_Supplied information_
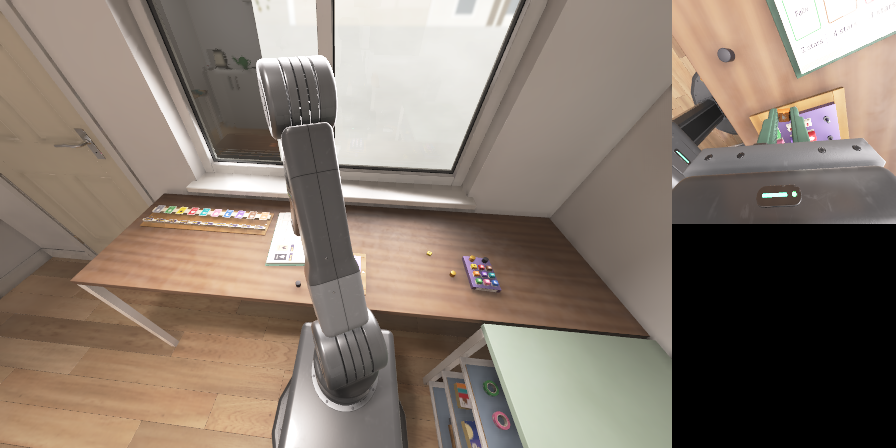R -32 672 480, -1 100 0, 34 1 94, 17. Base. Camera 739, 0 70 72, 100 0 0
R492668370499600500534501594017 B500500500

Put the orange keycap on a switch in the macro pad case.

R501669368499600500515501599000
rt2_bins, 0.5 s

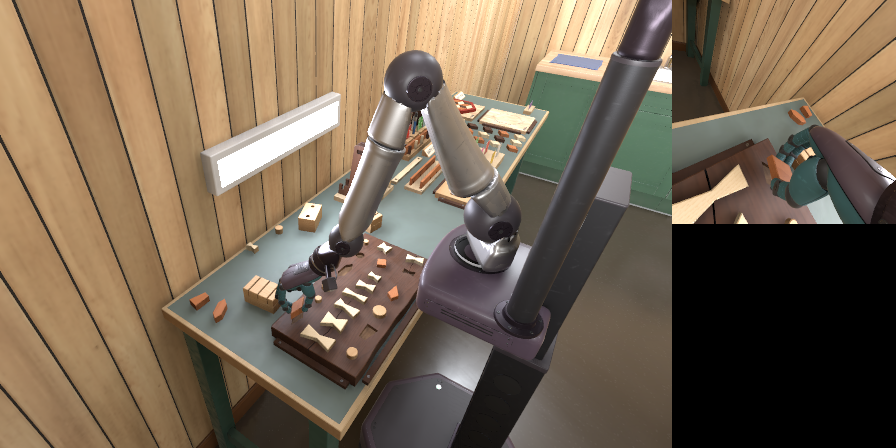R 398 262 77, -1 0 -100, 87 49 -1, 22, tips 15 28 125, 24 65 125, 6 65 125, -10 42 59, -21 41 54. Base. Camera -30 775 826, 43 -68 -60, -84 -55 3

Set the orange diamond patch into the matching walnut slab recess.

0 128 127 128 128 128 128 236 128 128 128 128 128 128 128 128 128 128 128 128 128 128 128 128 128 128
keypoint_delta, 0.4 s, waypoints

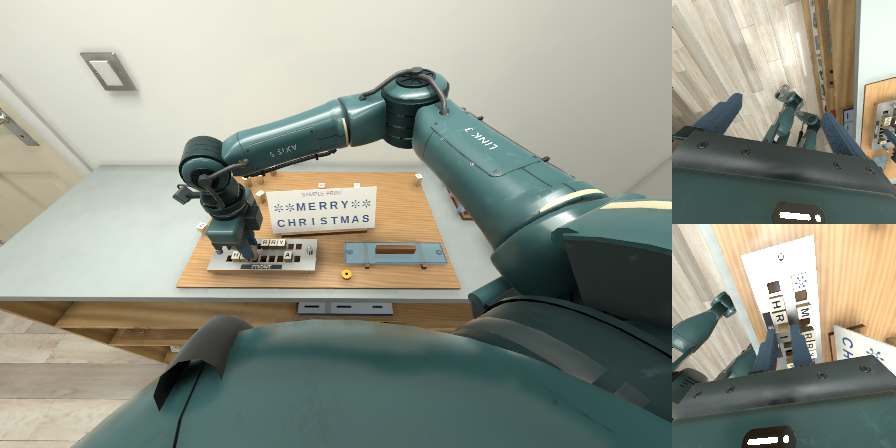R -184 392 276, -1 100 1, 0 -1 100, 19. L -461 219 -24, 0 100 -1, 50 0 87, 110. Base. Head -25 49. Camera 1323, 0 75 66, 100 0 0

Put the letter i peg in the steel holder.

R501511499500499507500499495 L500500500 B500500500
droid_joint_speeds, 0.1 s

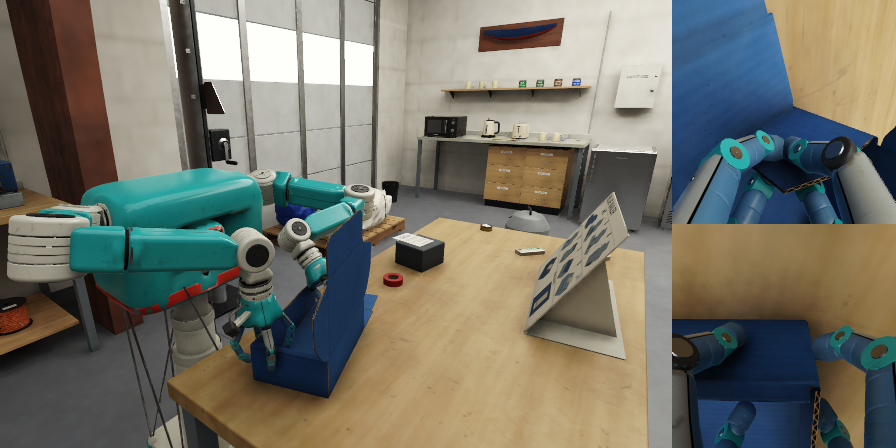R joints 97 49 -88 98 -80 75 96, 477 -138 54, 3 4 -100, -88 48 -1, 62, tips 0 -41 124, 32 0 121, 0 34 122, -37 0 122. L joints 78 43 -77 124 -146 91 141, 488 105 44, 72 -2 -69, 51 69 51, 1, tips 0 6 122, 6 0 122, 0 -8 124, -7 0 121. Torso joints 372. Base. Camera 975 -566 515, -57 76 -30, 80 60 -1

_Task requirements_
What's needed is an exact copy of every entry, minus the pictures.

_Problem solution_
R -32 672 480, -1 100 0, 34 1 94, 17. Base. Camera 739, 0 70 72, 100 0 0
R492668370499600500534501594017 B500500500

Put the orange keycap on a switch in the macro pad case.

R501669368499600500515501599000
rt2_bins, 0.5 s

R 398 262 77, -1 0 -100, 87 49 -1, 22, tips 15 28 125, 24 65 125, 6 65 125, -10 42 59, -21 41 54. Base. Camera -30 775 826, 43 -68 -60, -84 -55 3

Set the orange diamond patch into the matching walnut slab recess.

0 128 127 128 128 128 128 236 128 128 128 128 128 128 128 128 128 128 128 128 128 128 128 128 128 128
keypoint_delta, 0.4 s, waypoints

R -184 392 276, -1 100 1, 0 -1 100, 19. L -461 219 -24, 0 100 -1, 50 0 87, 110. Base. Head -25 49. Camera 1323, 0 75 66, 100 0 0

Put the letter i peg in the steel holder.

R501511499500499507500499495 L500500500 B500500500
droid_joint_speeds, 0.1 s

R joints 97 49 -88 98 -80 75 96, 477 -138 54, 3 4 -100, -88 48 -1, 62, tips 0 -41 124, 32 0 121, 0 34 122, -37 0 122. L joints 78 43 -77 124 -146 91 141, 488 105 44, 72 -2 -69, 51 69 51, 1, tips 0 6 122, 6 0 122, 0 -8 124, -7 0 121. Torso joints 372. Base. Camera 975 -566 515, -57 76 -30, 80 60 -1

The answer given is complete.